“Christian,” someone yells from by the lake. “I thought we were going to water-ski?”

“Maybe later,” he calls back, waving. He stops in front of us. “Hey, Clara. Angela.” His gaze swings to Angela briefly before coming back to me. “Jeffrey here, too?” I look around but can’t see Jeffrey.

“Yep, we’re all accounted for,” says Angela. “The Angel Club has arrived. Isn’t this crazy?”

“Right. Crazy. I guess.” He shrugs.

“Don’t tell me, this is old news for you. You knew about all of this before, didn’t you?” Angela asks.

He grabs a potato chip off her plate and tosses it in his mouth, crunching it loudly.

Angela glares at him, then sniffs and stalks off across the grass toward Billy and Mom.

Christian raises an eyebrow at me. “What’d I do?”

“Dude,” I say with a smile. “You are in so much trouble.” Later, after we watch the most spectacular sunset I’ve ever witnessed that wasn’t in a movie, Christian helps me set up the tent that Angela and I are supposed to share tonight. Angela, predictably, is nowhere to be found. She didn’t even bother to retrieve her pack from the edge of the meadow.

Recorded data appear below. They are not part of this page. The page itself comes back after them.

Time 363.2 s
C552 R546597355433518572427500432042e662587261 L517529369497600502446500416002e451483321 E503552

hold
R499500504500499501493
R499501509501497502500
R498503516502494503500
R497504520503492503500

Christian and I lug both packs over to the campsite, pick out a space, and start pitching like crazy. We have to hurry because soon it will be too dark to set everything up, but it’s no problem, really. Christian seems to have done this tent thing a hundred times before.

“So,” I ask him as he’s pounding in the tent pegs, the final step in the process. “How long have you known about this place?”

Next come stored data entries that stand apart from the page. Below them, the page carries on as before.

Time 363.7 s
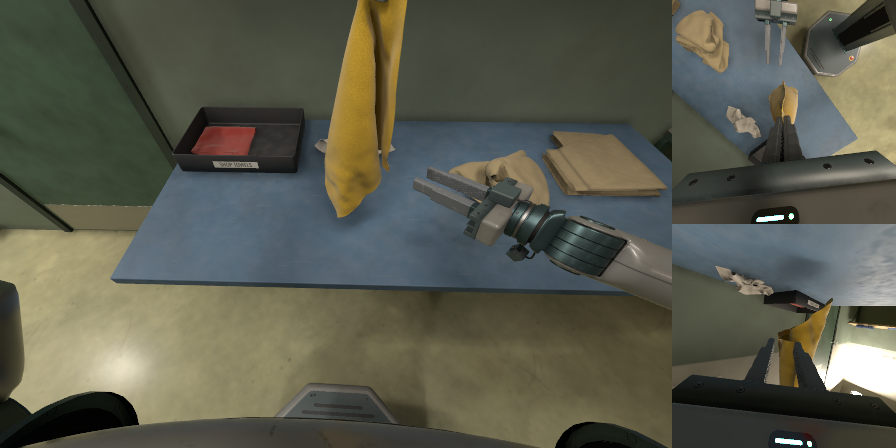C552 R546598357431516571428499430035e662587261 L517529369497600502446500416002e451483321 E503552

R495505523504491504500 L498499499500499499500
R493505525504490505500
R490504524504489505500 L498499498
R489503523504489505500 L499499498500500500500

He shifts to work on another peg. “My uncle brought me up here last May. I was pretty surprised by the whole thing, too, believe me. Before that I had no idea.”

“So you really were camping with your uncle,” I muse, finally putting two and two together. “And here I thought. .” I stop myself.

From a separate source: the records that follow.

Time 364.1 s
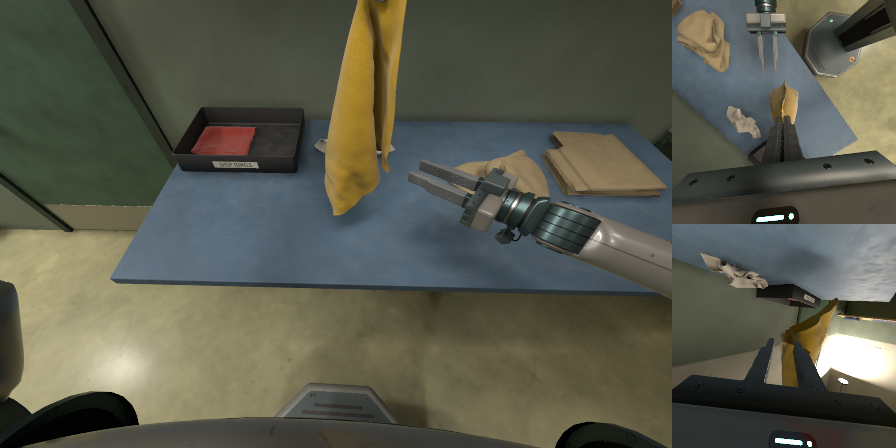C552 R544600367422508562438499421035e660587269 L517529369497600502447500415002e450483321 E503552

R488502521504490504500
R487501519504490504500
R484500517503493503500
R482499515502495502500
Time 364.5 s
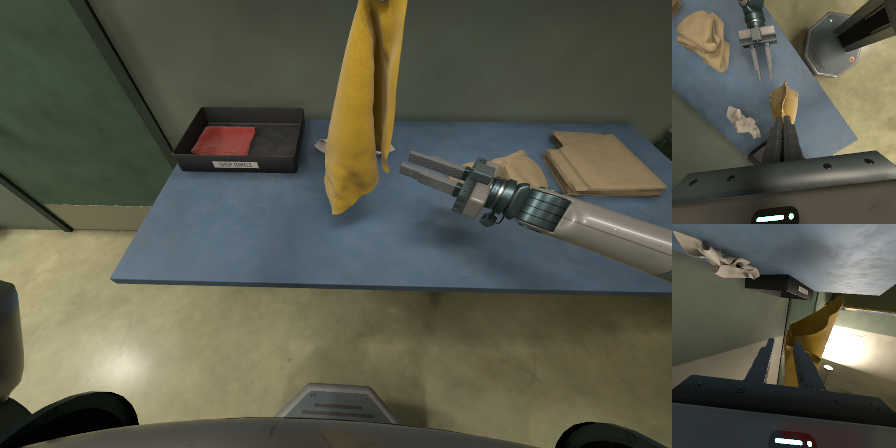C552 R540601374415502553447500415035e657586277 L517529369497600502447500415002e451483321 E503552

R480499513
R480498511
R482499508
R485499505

He stops hammering to look at me. “You thought what?”

“Oh, nothing. I thought it was an excuse so you could skip. Because of—”

“Kay,” he finishes for me. “You thought I skipped school to dodge Kay.”

“I guess so.”

He starts hammering again. “Nope. But it was because of her, in a way. When I broke up with Kay, my uncle saw that as a sign that I was getting serious about my purpose. So he said it was time. He brought me up here, and we spent the week flying, training, meditating, all that, and then on the weekend the congregation showed up.”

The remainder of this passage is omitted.